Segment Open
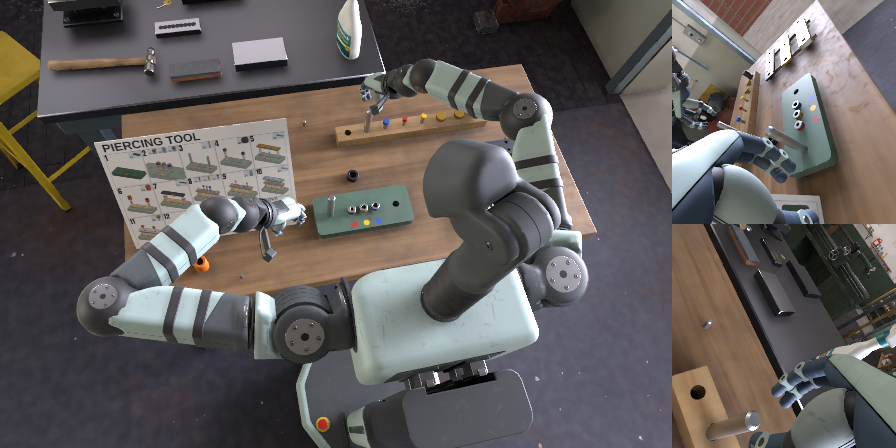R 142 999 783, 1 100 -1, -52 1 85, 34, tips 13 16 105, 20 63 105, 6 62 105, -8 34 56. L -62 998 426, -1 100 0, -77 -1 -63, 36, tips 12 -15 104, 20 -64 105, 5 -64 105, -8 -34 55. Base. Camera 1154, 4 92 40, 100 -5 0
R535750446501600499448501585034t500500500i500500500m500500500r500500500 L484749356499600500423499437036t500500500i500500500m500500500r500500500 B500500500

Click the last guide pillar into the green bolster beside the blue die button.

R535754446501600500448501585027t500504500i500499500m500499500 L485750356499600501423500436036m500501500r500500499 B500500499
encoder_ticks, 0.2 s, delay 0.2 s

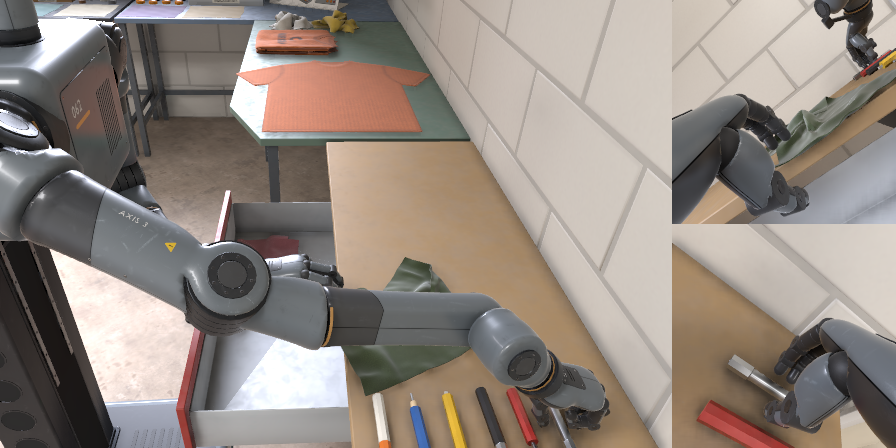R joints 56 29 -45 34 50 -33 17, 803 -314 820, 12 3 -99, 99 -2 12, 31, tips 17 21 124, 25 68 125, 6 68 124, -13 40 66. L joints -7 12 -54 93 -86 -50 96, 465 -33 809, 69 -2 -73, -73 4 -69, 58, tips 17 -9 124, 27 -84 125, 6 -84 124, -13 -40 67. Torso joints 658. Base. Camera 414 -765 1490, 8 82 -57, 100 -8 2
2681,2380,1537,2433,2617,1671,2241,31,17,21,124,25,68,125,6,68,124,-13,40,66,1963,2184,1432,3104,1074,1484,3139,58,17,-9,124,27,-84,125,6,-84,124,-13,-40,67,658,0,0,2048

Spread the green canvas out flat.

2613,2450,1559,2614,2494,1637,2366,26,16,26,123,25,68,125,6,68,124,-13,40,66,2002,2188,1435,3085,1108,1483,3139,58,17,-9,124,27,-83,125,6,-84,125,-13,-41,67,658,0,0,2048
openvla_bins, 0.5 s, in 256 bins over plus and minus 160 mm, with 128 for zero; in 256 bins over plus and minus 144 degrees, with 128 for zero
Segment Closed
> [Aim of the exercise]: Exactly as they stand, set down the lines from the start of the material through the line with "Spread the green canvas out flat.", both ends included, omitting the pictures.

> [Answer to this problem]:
R 142 999 783, 1 100 -1, -52 1 85, 34, tips 13 16 105, 20 63 105, 6 62 105, -8 34 56. L -62 998 426, -1 100 0, -77 -1 -63, 36, tips 12 -15 104, 20 -64 105, 5 -64 105, -8 -34 55. Base. Camera 1154, 4 92 40, 100 -5 0
R535750446501600499448501585034t500500500i500500500m500500500r500500500 L484749356499600500423499437036t500500500i500500500m500500500r500500500 B500500500

Click the last guide pillar into the green bolster beside the blue die button.

R535754446501600500448501585027t500504500i500499500m500499500 L485750356499600501423500436036m500501500r500500499 B500500499
encoder_ticks, 0.2 s, delay 0.2 s

R joints 56 29 -45 34 50 -33 17, 803 -314 820, 12 3 -99, 99 -2 12, 31, tips 17 21 124, 25 68 125, 6 68 124, -13 40 66. L joints -7 12 -54 93 -86 -50 96, 465 -33 809, 69 -2 -73, -73 4 -69, 58, tips 17 -9 124, 27 -84 125, 6 -84 124, -13 -40 67. Torso joints 658. Base. Camera 414 -765 1490, 8 82 -57, 100 -8 2
2681,2380,1537,2433,2617,1671,2241,31,17,21,124,25,68,125,6,68,124,-13,40,66,1963,2184,1432,3104,1074,1484,3139,58,17,-9,124,27,-84,125,6,-84,124,-13,-40,67,658,0,0,2048

Spread the green canvas out flat.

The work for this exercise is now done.